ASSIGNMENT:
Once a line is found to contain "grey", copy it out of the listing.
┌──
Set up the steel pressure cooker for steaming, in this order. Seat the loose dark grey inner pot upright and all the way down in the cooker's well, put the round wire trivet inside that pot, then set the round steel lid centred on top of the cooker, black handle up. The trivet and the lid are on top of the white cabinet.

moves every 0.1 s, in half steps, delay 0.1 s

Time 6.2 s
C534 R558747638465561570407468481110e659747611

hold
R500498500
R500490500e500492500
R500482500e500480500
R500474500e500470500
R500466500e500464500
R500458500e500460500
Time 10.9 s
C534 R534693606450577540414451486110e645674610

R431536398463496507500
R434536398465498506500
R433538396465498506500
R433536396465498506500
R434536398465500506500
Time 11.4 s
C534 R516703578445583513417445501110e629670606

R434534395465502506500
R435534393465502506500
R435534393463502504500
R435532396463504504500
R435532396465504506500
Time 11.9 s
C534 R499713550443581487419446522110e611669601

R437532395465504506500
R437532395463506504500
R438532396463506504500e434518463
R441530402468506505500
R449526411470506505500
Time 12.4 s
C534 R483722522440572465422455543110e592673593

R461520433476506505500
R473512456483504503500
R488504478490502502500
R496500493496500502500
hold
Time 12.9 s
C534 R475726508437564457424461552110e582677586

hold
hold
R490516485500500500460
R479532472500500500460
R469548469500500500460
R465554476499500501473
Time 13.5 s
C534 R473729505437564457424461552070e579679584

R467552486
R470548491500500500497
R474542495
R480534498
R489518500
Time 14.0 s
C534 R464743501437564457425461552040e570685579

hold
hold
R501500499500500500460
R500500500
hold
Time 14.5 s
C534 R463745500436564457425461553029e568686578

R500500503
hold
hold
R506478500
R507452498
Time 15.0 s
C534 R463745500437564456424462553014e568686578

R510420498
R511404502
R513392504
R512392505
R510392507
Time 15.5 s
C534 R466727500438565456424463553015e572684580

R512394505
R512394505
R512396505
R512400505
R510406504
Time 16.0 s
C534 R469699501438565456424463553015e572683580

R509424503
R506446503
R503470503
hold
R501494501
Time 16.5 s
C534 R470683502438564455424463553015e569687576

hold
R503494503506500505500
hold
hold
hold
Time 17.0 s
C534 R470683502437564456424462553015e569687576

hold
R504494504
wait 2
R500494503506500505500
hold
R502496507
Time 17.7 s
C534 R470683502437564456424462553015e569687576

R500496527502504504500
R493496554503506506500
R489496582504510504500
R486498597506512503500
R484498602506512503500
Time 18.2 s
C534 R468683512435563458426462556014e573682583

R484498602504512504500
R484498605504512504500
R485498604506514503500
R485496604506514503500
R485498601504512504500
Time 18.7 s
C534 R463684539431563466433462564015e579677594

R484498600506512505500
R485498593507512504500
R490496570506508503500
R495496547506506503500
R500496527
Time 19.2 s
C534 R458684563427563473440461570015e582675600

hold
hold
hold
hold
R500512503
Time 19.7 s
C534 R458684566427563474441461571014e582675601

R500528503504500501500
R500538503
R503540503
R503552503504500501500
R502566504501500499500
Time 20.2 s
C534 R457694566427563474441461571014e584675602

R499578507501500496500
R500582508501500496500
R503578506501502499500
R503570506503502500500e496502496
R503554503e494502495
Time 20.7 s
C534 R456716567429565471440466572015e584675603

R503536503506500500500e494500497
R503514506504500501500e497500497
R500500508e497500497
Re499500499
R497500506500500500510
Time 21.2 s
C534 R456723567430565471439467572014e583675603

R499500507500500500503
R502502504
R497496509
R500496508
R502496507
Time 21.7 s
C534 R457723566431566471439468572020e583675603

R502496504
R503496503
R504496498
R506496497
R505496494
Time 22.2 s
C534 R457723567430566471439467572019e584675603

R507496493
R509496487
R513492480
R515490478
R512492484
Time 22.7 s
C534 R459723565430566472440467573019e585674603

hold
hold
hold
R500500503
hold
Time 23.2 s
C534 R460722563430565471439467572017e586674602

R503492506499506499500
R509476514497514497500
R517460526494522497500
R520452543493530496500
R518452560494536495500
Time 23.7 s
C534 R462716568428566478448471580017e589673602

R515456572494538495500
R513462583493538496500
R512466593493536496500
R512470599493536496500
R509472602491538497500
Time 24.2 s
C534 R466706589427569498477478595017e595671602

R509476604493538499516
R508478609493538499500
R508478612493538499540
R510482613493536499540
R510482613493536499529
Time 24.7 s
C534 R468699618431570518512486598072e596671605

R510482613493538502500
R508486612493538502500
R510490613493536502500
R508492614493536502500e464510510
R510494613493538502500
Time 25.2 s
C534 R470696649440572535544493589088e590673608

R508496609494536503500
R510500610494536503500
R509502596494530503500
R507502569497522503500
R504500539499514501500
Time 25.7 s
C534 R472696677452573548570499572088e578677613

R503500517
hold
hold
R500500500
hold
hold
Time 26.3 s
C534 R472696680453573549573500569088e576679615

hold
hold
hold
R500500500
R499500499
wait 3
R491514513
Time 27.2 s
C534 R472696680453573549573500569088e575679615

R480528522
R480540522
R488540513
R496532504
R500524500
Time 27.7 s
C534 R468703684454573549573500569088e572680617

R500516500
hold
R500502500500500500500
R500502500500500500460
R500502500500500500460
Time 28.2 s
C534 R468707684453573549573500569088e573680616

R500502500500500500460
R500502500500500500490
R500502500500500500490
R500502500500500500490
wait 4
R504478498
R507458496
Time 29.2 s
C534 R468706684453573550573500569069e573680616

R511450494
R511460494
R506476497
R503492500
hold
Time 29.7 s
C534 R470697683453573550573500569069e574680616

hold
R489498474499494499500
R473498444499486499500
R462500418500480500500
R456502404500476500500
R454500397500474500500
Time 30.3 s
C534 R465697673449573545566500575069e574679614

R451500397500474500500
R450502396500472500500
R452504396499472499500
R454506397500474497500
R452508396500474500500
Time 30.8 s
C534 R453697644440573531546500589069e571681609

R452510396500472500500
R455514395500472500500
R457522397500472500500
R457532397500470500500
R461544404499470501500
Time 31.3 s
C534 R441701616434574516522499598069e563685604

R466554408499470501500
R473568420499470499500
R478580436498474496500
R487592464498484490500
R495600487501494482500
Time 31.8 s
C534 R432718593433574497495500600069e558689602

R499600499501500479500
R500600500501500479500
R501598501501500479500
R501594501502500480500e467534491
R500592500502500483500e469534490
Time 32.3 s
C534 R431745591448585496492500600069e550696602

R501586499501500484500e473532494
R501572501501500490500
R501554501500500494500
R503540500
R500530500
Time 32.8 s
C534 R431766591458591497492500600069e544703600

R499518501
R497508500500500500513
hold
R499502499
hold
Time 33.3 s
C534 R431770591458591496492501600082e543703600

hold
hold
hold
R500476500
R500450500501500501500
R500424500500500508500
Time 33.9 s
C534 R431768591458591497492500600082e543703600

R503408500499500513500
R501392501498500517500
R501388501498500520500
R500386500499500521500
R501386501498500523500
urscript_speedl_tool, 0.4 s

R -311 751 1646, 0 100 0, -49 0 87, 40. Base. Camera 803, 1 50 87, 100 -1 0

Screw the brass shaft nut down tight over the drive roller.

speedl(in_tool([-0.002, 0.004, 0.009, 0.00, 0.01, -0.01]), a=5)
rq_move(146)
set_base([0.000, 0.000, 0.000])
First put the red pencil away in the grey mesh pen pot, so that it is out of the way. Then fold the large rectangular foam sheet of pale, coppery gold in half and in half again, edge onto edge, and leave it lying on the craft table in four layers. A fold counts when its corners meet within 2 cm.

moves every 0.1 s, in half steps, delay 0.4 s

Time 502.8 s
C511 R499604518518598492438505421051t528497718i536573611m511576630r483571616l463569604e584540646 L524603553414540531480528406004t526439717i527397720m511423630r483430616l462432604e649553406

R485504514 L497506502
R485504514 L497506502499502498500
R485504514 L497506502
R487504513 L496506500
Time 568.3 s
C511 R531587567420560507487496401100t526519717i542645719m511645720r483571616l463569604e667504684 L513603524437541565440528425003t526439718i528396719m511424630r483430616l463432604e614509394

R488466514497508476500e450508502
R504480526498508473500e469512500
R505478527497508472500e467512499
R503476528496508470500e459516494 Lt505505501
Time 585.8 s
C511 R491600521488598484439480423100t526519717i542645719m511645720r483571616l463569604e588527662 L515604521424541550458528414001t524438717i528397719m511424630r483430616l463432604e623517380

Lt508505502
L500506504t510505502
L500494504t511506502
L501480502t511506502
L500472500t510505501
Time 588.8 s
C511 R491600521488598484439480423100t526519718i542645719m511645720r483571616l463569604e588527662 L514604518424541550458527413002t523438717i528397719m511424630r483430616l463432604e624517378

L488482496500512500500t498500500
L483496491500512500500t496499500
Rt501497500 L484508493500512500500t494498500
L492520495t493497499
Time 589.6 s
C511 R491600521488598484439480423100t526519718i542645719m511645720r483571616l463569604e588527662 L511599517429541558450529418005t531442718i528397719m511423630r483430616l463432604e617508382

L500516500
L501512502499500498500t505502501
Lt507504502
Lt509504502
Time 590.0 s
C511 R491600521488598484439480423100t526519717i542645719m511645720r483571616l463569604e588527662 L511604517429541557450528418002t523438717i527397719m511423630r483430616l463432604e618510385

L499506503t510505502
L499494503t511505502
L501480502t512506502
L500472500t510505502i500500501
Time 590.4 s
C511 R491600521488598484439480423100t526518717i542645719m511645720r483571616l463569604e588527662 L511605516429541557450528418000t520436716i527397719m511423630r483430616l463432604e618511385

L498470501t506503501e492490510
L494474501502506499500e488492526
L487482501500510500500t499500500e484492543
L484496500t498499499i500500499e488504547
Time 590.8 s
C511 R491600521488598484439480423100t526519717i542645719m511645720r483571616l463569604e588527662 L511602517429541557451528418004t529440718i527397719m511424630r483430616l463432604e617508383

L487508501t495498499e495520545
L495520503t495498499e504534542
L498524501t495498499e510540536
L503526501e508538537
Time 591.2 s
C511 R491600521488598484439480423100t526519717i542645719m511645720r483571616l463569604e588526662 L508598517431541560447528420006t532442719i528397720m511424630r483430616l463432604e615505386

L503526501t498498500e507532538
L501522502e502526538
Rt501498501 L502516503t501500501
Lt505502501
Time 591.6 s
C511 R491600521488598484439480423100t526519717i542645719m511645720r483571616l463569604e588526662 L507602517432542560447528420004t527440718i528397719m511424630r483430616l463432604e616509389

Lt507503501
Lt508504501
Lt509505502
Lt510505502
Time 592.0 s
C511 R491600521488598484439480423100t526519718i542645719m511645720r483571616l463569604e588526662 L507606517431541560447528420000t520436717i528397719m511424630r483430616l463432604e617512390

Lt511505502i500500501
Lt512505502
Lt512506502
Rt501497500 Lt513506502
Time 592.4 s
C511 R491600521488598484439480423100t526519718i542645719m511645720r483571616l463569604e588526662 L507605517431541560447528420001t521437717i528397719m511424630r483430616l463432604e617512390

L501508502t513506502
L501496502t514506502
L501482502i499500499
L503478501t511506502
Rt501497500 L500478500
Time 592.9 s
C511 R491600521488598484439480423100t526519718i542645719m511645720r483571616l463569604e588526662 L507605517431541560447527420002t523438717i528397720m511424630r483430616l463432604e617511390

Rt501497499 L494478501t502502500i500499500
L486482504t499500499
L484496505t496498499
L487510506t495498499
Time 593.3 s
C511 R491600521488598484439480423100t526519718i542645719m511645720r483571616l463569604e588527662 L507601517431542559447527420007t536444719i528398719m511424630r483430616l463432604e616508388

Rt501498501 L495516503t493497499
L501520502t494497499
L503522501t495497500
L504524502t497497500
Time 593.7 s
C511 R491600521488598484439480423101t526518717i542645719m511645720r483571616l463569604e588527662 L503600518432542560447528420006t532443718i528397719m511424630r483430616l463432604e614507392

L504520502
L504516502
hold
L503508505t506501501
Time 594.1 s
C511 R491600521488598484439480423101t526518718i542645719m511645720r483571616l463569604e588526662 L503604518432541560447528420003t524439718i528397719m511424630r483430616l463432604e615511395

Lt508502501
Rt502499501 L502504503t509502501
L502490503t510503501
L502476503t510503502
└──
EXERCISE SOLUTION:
Set up the steel pressure cooker for steaming, in this order. Seat the loose dark grey inner pot upright and all the way down in the cooker's well, put the round wire trivet inside that pot, then set the round steel lid centred on top of the cooker, black handle up. The trivet and the lid are on top of the white cabinet.
First put the red pencil away in the grey mesh pen pot, so that it is out of the way. Then fold the large rectangular foam sheet of pale, coppery gold in half and in half again, edge onto edge, and leave it lying on the craft table in four layers. A fold counts when its corners meet within 2 cm.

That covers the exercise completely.